Con esa imprecación al dios de la guerra, Tito se retiró del escenario. Observó a algunos soldados asintiendo con cierto reconocimiento por los buenos deseos vertidos desde la escena con relación a su pugna con Aníbal, pero nada más. No hubo aplausos para la reaparición de Tito en un teatro después de tantos años.
La Asinaria, acto I
Al hacer mutis por el lado del escenario que, supuestamente, de acuerdo con las convenciones del teatro romano, debía conducir al foro de la ciudad, siempre griega en estas comedias, se cruzó con el joven actor que hacía de Líbano y el actor más mayor que representaba a Deméneto.
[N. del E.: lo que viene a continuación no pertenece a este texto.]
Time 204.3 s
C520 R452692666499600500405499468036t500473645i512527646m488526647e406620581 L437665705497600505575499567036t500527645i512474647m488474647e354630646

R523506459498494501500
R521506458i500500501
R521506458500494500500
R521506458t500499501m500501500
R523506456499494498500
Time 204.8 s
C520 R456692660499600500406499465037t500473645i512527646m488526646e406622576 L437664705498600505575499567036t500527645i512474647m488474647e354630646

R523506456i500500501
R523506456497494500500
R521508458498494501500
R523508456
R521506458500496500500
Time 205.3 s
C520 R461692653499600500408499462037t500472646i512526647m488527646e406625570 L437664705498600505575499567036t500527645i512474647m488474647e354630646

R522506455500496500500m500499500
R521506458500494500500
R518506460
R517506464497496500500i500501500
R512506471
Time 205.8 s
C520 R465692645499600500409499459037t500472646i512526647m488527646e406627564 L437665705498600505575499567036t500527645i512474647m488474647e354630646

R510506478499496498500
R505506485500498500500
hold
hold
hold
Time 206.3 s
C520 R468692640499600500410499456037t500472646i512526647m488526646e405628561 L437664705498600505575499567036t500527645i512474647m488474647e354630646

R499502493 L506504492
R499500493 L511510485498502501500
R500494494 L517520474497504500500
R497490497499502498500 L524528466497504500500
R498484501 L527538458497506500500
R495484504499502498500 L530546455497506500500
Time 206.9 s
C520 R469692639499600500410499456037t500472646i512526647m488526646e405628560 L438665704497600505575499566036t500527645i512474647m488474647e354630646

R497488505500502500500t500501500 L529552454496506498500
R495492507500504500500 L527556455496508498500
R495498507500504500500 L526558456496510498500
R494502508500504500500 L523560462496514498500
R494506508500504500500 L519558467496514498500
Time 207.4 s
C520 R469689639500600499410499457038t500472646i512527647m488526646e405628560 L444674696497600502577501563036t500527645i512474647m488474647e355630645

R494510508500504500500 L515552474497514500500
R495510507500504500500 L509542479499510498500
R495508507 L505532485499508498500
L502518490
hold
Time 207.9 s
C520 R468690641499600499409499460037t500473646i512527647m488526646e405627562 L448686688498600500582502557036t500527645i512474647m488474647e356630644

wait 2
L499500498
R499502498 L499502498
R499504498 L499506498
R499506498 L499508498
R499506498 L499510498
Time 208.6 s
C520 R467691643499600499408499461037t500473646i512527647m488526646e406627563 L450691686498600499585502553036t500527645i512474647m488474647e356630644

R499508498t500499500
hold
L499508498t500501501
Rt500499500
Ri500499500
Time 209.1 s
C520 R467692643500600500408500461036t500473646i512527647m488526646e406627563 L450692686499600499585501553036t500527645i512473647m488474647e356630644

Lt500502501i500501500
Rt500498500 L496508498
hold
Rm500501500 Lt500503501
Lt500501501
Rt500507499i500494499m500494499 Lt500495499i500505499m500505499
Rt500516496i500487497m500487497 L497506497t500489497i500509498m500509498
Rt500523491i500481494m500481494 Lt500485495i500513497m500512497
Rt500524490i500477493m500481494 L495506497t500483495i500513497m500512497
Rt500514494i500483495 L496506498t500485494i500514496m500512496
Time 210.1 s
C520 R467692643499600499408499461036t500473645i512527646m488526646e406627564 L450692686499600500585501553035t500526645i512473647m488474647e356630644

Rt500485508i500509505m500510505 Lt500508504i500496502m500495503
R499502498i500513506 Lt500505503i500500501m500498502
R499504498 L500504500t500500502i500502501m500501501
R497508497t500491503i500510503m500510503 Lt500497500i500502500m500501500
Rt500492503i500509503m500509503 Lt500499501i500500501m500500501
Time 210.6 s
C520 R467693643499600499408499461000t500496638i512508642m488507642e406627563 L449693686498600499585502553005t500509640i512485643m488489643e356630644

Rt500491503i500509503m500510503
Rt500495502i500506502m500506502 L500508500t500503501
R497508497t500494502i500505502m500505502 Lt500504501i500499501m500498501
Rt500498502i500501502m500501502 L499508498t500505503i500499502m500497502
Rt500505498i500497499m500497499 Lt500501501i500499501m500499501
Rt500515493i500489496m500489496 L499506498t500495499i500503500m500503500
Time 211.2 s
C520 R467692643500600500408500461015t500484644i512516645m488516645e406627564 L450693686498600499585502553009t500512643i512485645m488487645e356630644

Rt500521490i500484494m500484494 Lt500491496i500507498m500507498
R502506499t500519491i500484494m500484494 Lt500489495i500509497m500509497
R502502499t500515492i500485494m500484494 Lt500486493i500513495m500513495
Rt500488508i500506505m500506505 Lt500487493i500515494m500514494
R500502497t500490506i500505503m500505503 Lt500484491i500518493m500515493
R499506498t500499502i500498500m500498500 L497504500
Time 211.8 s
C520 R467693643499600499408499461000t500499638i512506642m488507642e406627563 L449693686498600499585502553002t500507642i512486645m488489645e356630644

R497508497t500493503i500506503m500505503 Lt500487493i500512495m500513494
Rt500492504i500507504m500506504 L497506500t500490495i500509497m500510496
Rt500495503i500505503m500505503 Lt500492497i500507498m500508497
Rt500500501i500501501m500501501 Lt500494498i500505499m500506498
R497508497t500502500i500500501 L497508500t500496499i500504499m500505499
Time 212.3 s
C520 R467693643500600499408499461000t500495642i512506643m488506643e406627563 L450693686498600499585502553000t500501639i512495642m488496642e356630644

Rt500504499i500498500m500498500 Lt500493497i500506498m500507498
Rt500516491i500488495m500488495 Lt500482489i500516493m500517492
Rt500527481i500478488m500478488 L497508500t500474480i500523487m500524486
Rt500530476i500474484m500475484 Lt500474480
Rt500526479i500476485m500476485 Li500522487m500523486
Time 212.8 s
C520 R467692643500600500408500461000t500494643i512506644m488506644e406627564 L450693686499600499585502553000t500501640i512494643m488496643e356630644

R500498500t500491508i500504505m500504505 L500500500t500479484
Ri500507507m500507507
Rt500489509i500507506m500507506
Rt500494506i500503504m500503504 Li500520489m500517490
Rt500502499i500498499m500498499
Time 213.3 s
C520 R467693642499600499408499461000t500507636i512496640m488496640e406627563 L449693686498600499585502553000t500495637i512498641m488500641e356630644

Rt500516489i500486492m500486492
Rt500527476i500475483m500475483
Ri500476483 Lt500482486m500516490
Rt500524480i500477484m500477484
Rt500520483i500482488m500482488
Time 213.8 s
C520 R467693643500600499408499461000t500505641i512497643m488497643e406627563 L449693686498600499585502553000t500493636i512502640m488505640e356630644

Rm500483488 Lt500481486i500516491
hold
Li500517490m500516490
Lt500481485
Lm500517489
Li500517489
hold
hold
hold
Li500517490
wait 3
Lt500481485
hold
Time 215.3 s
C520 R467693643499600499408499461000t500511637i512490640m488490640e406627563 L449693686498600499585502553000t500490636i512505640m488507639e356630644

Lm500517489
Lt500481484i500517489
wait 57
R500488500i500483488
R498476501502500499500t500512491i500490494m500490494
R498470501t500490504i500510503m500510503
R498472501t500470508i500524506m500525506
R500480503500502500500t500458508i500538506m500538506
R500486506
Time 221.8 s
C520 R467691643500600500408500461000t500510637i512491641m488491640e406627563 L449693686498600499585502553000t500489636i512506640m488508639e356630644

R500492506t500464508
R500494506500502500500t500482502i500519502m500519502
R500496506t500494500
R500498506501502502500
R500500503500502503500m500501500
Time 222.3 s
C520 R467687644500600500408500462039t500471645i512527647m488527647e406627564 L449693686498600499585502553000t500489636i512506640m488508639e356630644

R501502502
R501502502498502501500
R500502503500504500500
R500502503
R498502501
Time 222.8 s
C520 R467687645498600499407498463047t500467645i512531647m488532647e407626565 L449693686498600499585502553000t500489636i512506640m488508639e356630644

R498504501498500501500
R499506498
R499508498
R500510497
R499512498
Tito se quedó en el extremo del escenario, oculto tras unas telas que impedían ser visto por el público y asistió al inicio de la representación: Deméneto se lamentaba de ser un padre con tan poco dinero y de verse subyugado al poder de su esposa, una mujer rica que, con una amplia dote, gobernaba realmente los destinos de aquella casa.
Deméneto deseaba favorecer los amoríos de su hijo Argiripo, enamorado de una cortesana cuya madre le pedía veinte minas para poder verse de nuevo con su hija. Deméneto no tenía ese dinero y rogaba a Líbano, su esclavo, que le ayudara a encontrar un medio para conseguir ese dinero y así poder dárselo a su hijo para que éste se lo entregara a su vez a la madre de su amada.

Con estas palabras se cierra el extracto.